Nonetheless, there is good reason to expect that investments that successfully mitigate these risk factors will reduce TB morbidity and mortality. In this sense, they will complement recent efforts to improve diagnostic capacity and prevention [79]. The relative isolation of many Indigenous communities highlights the role of preventive strategies that build on local resources. In Indigenous communities worldwide, building local capacity is key to addressing social and behavioural risk factors. Some key examples are initiatives that address tobacco use, heavy drinking and diabetes in Aboriginal peoples and Torres Strait Islanders in Australia [80,81,82,83].

Few studies from Indigenous settings have explored cost-effectiveness of community based interventions that target social and behavioural determinants of health. One study highlighted health gains associated with a community-based intervention to reduce diabetes and cardiovascular disease in a remote region of Western Australia [84]. Another Australian report suggested that price discounts to encourage healthy eating in remote Indigenous communities were in fact associated with poorer population health; instead, more holistic, culturally appropriate strategies were encouraged [85]. More generally, economic evaluations of health interventions in Indigenous settings have underscored the importance of leveraging local capacity and advocating community ownership [86]. These are also essential elements of TB prevention and care in non-Indigenous settings.

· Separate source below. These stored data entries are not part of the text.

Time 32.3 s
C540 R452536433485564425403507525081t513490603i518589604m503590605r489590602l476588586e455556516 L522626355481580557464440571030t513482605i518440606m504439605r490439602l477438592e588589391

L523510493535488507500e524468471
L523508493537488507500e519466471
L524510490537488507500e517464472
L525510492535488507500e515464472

Economic analyses from non-Indigenous settings have emphasized the importance of addressing social and behavioural determinants of health. One report highlighted the cost-effectiveness of screening and brief interventions for excess alcohol use in European countries [87], while another underlined the cost-effectiveness of repeated tobacco cessation counselling in the United States [88]. Financial protection strategies to mitigate TB’s downstream social impacts have been identified as essential components of person-centred care [89]. Clearly, social and behavioural risk factors for TB will require concerted action if we are to meet key national and global TB reduction targets [2, 41, 90,91,92,93].

The history of TB in Canada’s North is tightly linked to colonization and colonial policies [3, 94, 95]. Hence it is all the more important to prioritize strategies led by Inuit community members, and based in Inuit culture and the land. The launch of the Canadian Tuberculosis Task Force to address TB [95] in Inuit communities has emphasized the significance of local partnerships to ensure such strategies are culturally appropriate, sustainable, and speak to the Inuit experience.

Conclusion

Strategies that reduce commercial tobacco use will likely lead to modest improvement in tuberculosis morbidity and mortality in Canada’s North, and may be reasonably cost-effective. From the TB perspective, strategies to address food insecurity will have less impact at higher cost, although these bring other important health benefits. Similarly, strategies that address excess alcohol use and overcrowding will have a limited impact on TB-related outcomes at current scale. Their benefits will be more substantial with scale up. Strategies that address alcohol use and overcrowding will likely also have meaningful impact beyond TB, including improved mental health and educational attainment. These findings will also be relevant to other Indigenous and non-Indigenous communities and settings, where these risk factors and TB are co-prevalent.